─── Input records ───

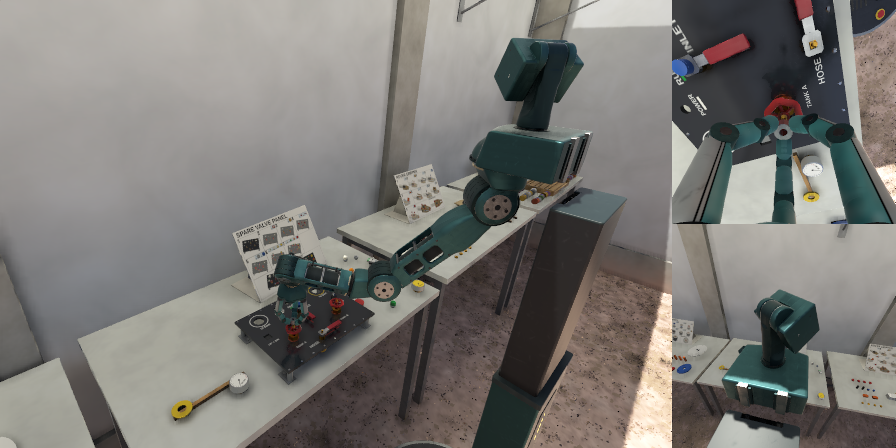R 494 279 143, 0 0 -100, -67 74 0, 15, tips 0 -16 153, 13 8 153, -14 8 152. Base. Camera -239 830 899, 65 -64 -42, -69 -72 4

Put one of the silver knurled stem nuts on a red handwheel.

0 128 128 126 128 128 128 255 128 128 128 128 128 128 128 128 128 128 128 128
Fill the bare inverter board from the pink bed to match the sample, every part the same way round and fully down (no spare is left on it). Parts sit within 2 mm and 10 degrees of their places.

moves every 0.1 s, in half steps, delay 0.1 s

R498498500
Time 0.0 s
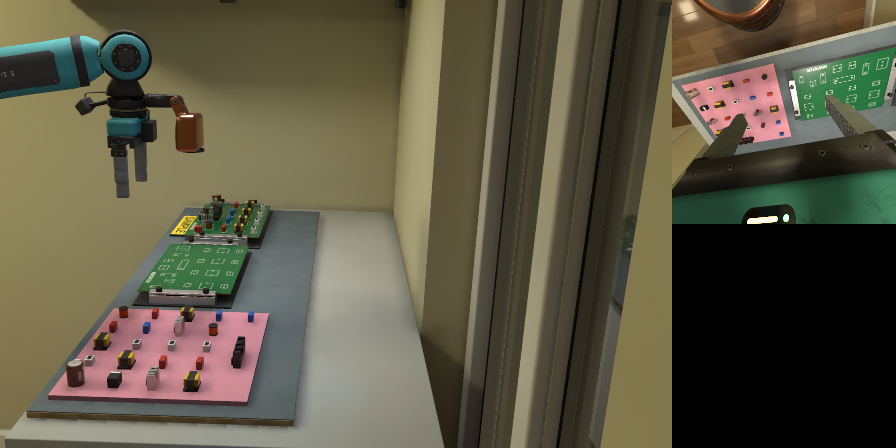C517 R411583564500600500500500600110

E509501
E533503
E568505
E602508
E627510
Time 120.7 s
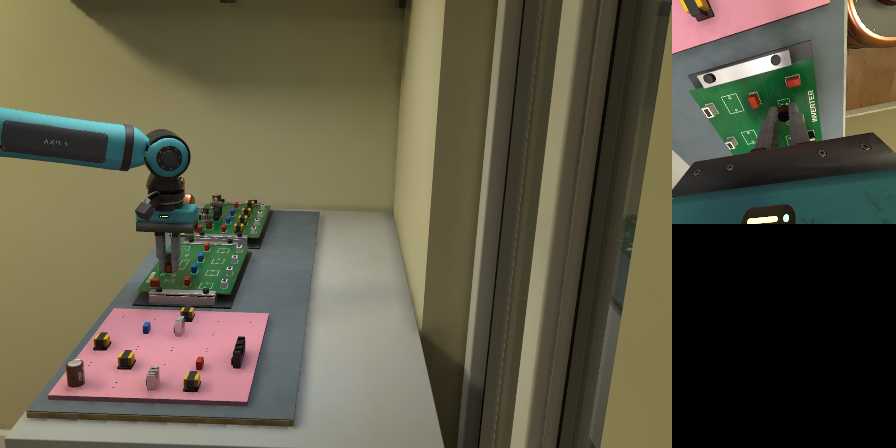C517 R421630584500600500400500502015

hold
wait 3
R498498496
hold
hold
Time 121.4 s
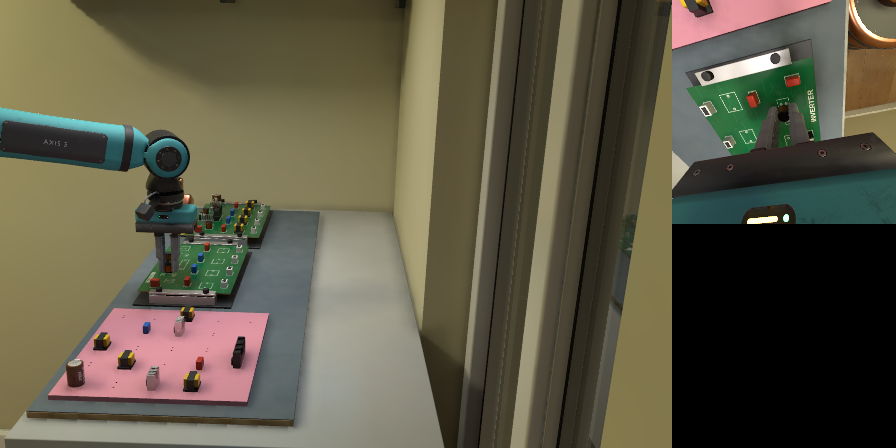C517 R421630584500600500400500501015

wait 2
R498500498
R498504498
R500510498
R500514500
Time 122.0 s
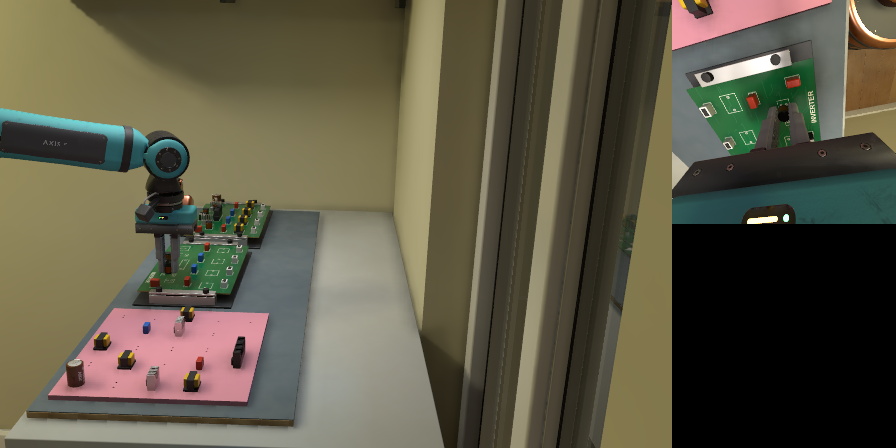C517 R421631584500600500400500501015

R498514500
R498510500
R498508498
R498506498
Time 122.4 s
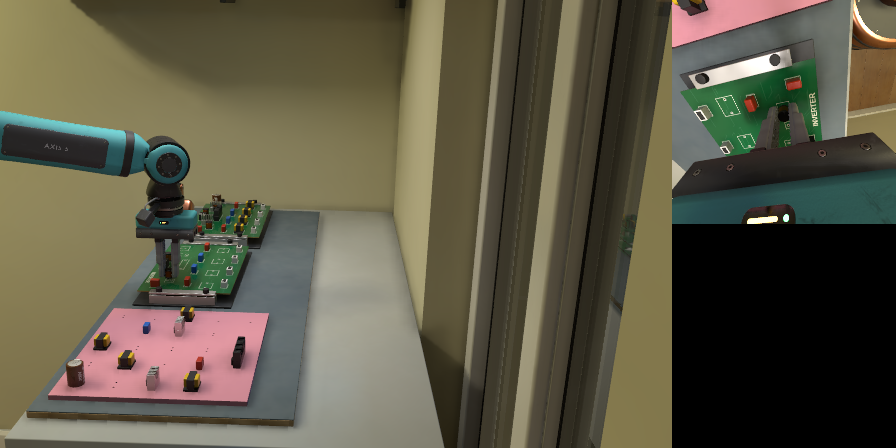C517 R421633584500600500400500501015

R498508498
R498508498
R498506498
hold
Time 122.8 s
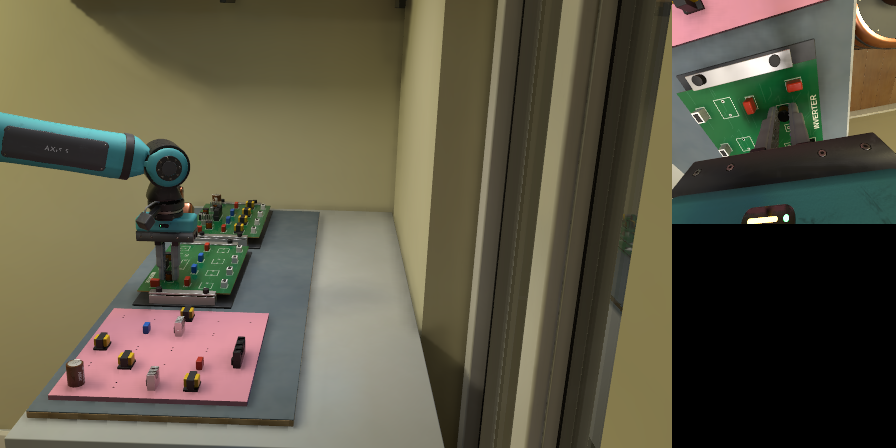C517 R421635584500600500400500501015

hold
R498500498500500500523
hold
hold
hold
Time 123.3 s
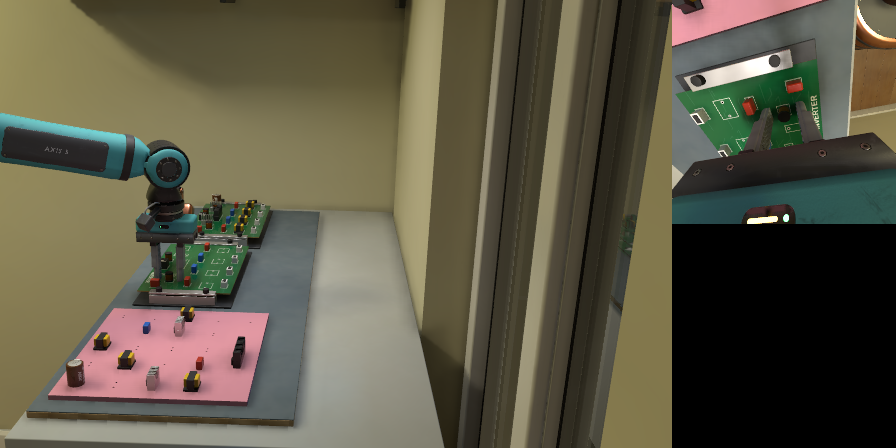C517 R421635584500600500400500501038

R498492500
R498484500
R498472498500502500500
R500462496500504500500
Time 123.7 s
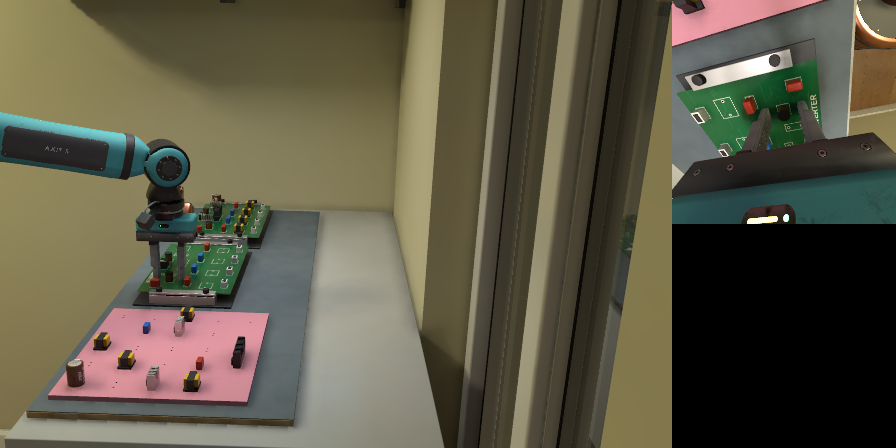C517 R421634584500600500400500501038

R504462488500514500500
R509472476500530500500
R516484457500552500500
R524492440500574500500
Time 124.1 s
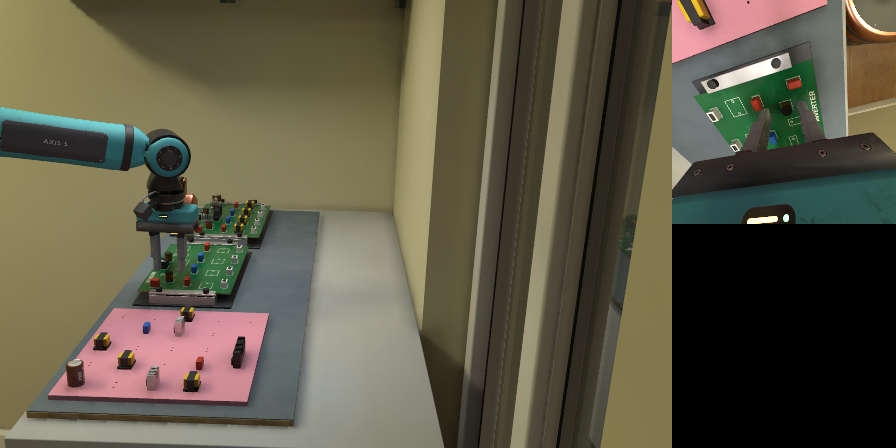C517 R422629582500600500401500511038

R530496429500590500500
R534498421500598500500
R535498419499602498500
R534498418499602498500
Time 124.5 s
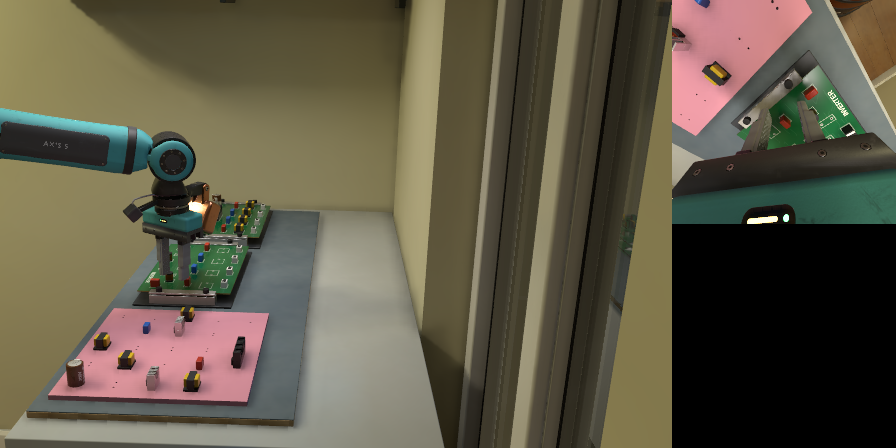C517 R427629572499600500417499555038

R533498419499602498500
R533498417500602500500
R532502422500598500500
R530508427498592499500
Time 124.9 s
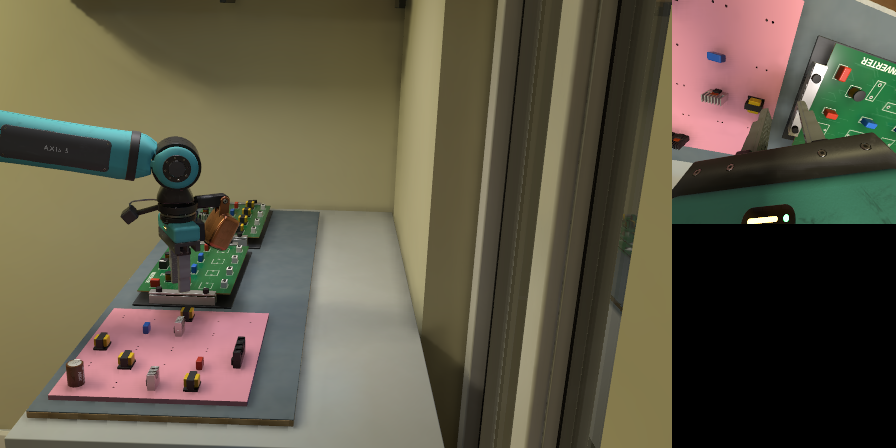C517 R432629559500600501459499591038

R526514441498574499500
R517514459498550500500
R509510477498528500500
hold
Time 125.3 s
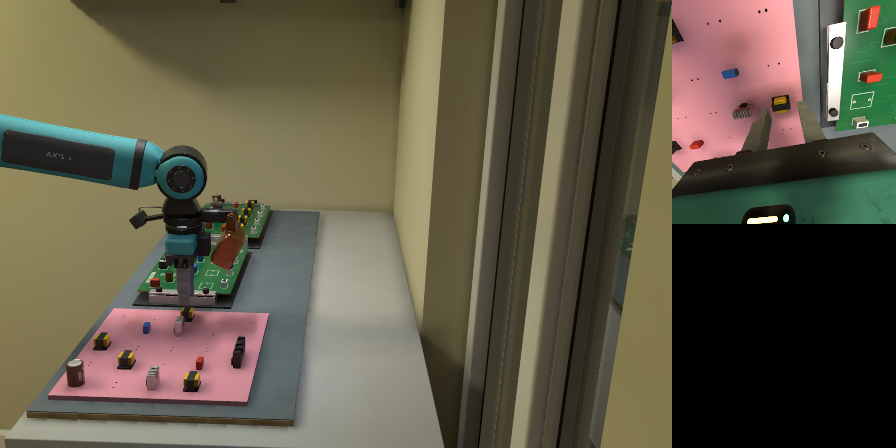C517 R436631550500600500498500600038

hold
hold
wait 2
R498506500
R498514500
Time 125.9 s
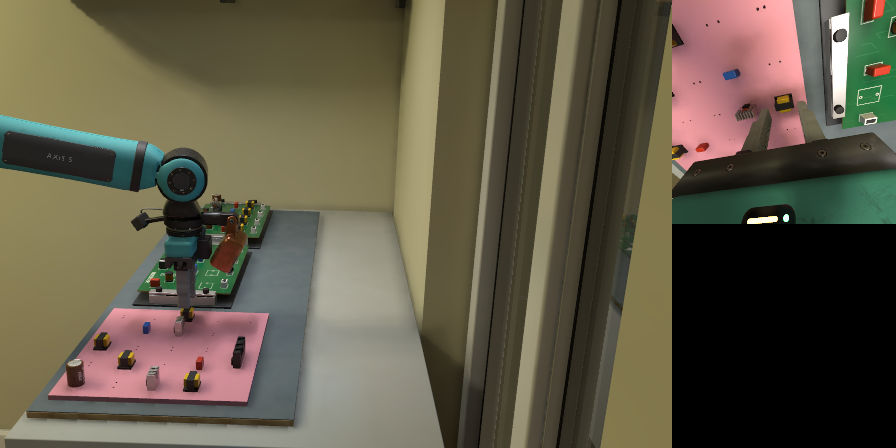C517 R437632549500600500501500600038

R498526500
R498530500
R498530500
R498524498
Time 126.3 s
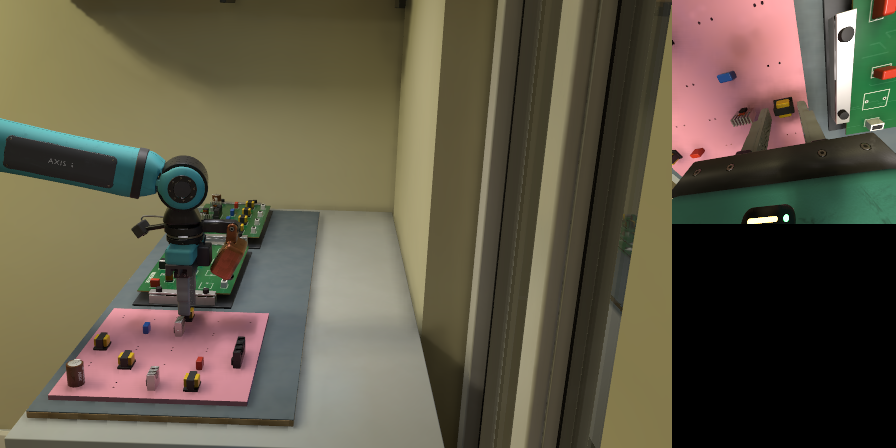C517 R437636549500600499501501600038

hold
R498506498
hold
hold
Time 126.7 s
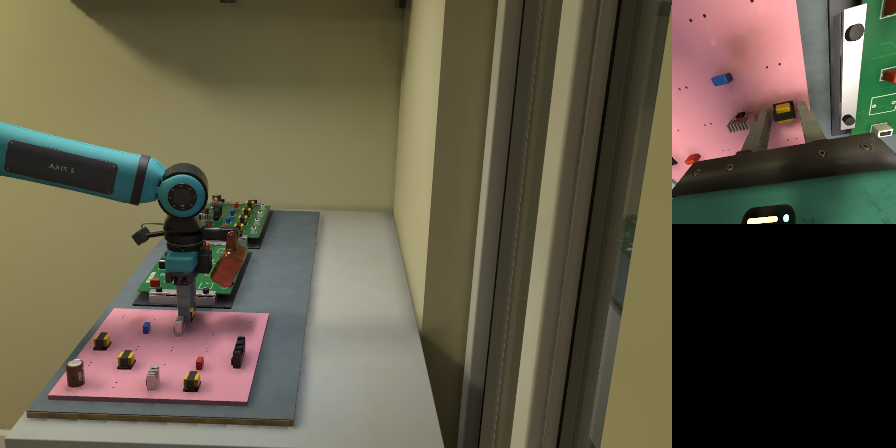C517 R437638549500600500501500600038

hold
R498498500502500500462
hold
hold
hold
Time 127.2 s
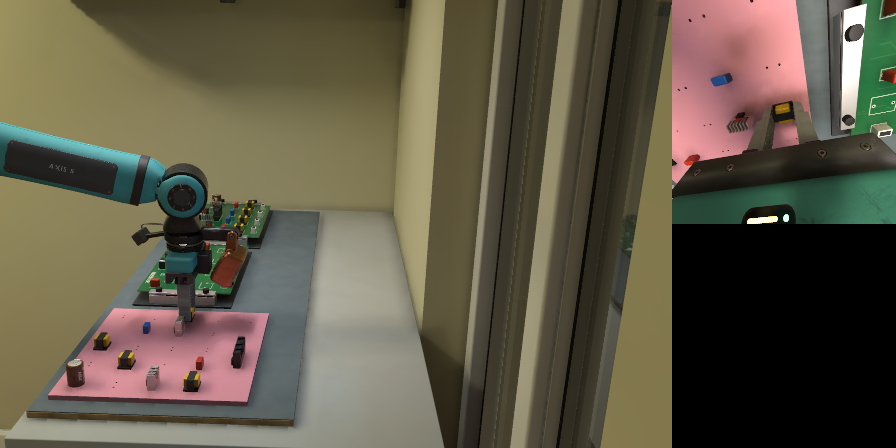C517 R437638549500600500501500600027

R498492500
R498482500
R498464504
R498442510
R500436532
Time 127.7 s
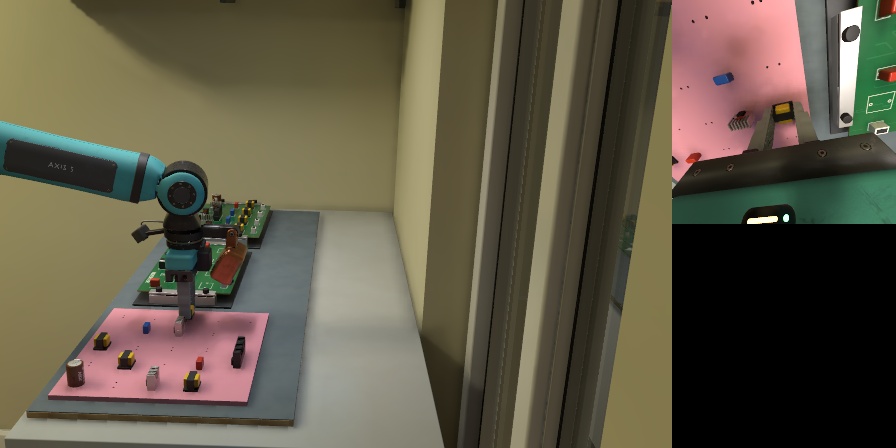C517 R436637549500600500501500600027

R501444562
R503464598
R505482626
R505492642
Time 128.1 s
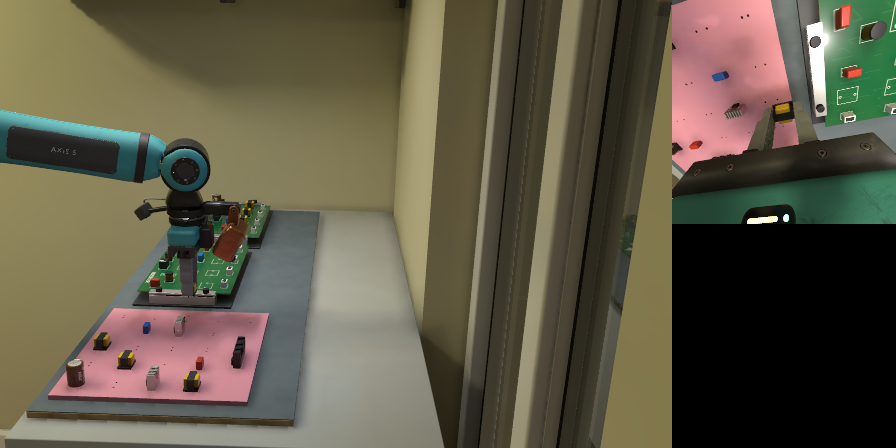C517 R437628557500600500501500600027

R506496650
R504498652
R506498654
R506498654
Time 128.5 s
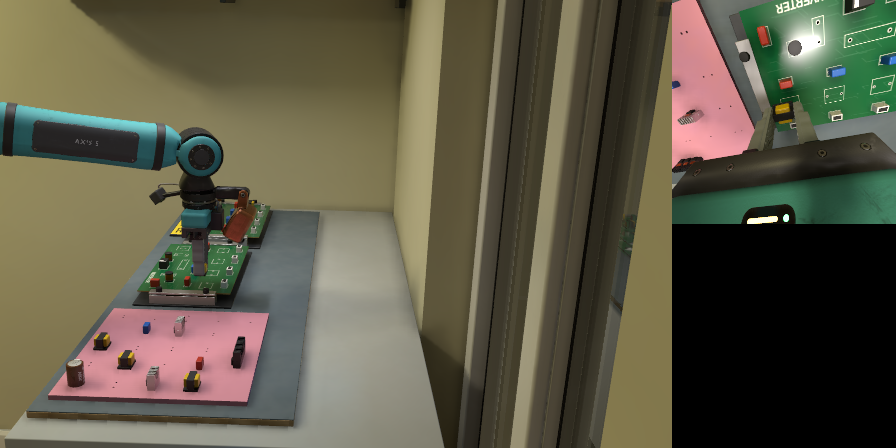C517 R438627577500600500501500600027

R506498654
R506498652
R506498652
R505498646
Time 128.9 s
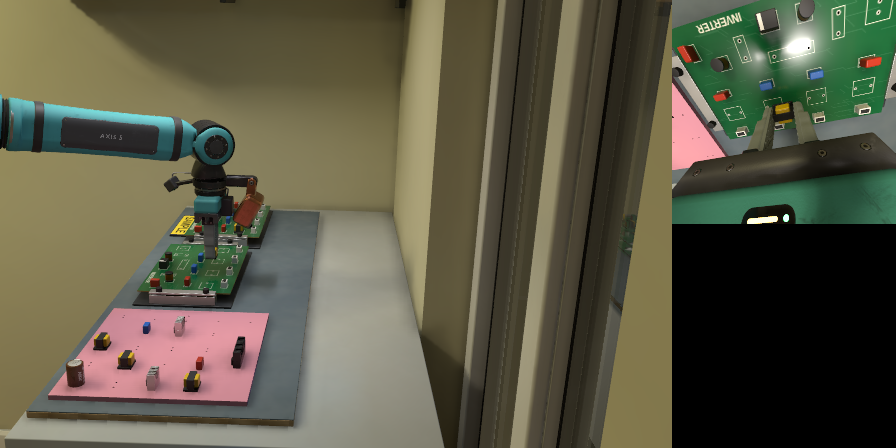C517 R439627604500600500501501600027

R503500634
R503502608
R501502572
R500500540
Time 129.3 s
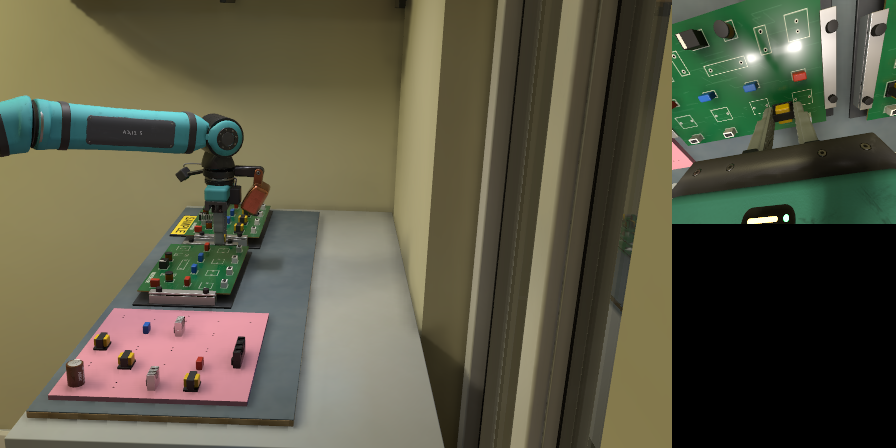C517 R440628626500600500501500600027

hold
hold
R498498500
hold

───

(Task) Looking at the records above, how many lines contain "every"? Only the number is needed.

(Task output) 2